2.6.3. Writing Our Own Header Files
FundamentalAlthough as we’ll see in § 19.7 (p. 852), we can define a class inside a function, such classes have limited functionality. As a result, classes ordinarily are not defined inside functions. When we define a class outside of a function, there may be only one definition of that class in any given source file. In addition, if we use a class in several different files, the class’ definition must be the same in each file.
In order to ensure that the class definition is the same in each file, classes are usually defined in header files. Typically, classes are stored in headers whose name derives from the name of the class. For example, the string
library type is defined in the string
header. Similarly, as we’ve already seen, we will define our Sales_data
class in a header file named Sales_data.h
.
Headers (usually) contain entities (such as class definitions and const
and constexpr
variables (§ 2.4, p. 60)) that can be defined only once in any given file. However, headers often need to use facilities from other headers. For example, because our Sales_data
class has a string
member, Sales_data.h
must #include
the string
header. As we’ve seen, programs that use Sales_data
also need to include the string
header in order to use the bookNo
member. As a result, programs that use Sales_data
will include the string
header twice: once directly and once as a side effect of including Sales_data.h
. Because a header might be included more than once, we need to write our headers in a way that is safe even if the header is included multiple times.
INFO
Whenever a header is updated, the source files that use that header must be recompiled to get the new or changed declarations.
A Brief Introduction to the Preprocessor
The most common technique for making it safe to include a header multiple times relies on the preprocessor. The preprocessor—which C++ inherits from C—is a program that runs before the compiler and changes the source text of our programs. Our programs already rely on one preprocessor facility, #include
. When the preprocessor sees a #include
, it replaces the #include
with the contents of the specified header.
C++ programs also use the preprocessor to define header guards. Header guards rely on preprocessor variables (§ 2.3.2, p. 53). Preprocessor variables have one of two possible states: defined or not defined. The #define
directive takes a name and defines that name as a preprocessor variable. There are two other directives that test whether a given preprocessor variable has or has not been defined: #ifdef
is true if the variable has been defined, and #ifndef
is true if the variable has not been defined. If the test is true, then everything following the #ifdef
or #ifndef
is processed up to the matching #endif
.
We can use these facilities to guard against multiple inclusion as follows:
#ifndef SALES_DATA_H
#define SALES_DATA_H
#include <string>
struct Sales_data {
std::string bookNo;
unsigned units_sold = 0;
double revenue = 0.0;
};
#endif
The first time Sales_data.h
is included, the #ifndef
test will succeed. The preprocessor will process the lines following #ifndef
up to the #endif
. As a result, the preprocessor variable SALES_DATA_H
will be defined and the contents of Sales_data.h
will be copied into our program. If we include Sales_data.h
later on in the same file, the #ifndef
directive will be false.
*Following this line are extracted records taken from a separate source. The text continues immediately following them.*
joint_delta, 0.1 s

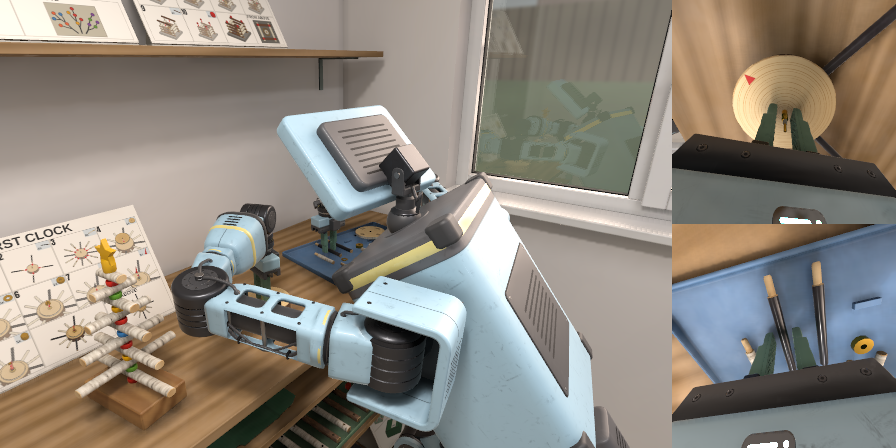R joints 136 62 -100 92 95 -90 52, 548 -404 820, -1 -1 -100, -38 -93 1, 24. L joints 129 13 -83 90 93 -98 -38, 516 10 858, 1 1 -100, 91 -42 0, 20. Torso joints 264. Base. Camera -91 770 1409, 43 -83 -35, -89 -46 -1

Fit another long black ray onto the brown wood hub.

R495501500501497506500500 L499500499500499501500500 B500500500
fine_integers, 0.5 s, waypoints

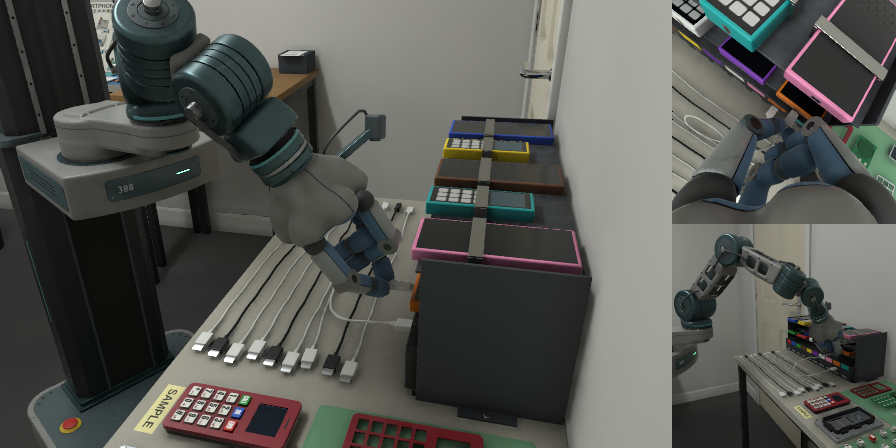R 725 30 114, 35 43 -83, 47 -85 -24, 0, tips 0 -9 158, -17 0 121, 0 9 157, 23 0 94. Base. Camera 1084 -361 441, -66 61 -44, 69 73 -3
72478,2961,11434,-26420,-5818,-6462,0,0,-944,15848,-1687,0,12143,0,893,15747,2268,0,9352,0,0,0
The lines between it and the #endif
directive will be ignored.
WARNING
Preprocessor variable names do not respect C++ scoping rules.
Preprocessor variables, including names of header guards, must be unique throughout the program. Typically we ensure uniqueness by basing the guard’s name on the name of a class in the header. To avoid name clashes with other entities in our programs, preprocessor variables usually are written in all uppercase.
TIP
Best Practices
Headers should have guards, even if they aren’t (yet) included by another header. Header guards are trivial to write, and by habitually defining them you don’t need to decide whether they are needed.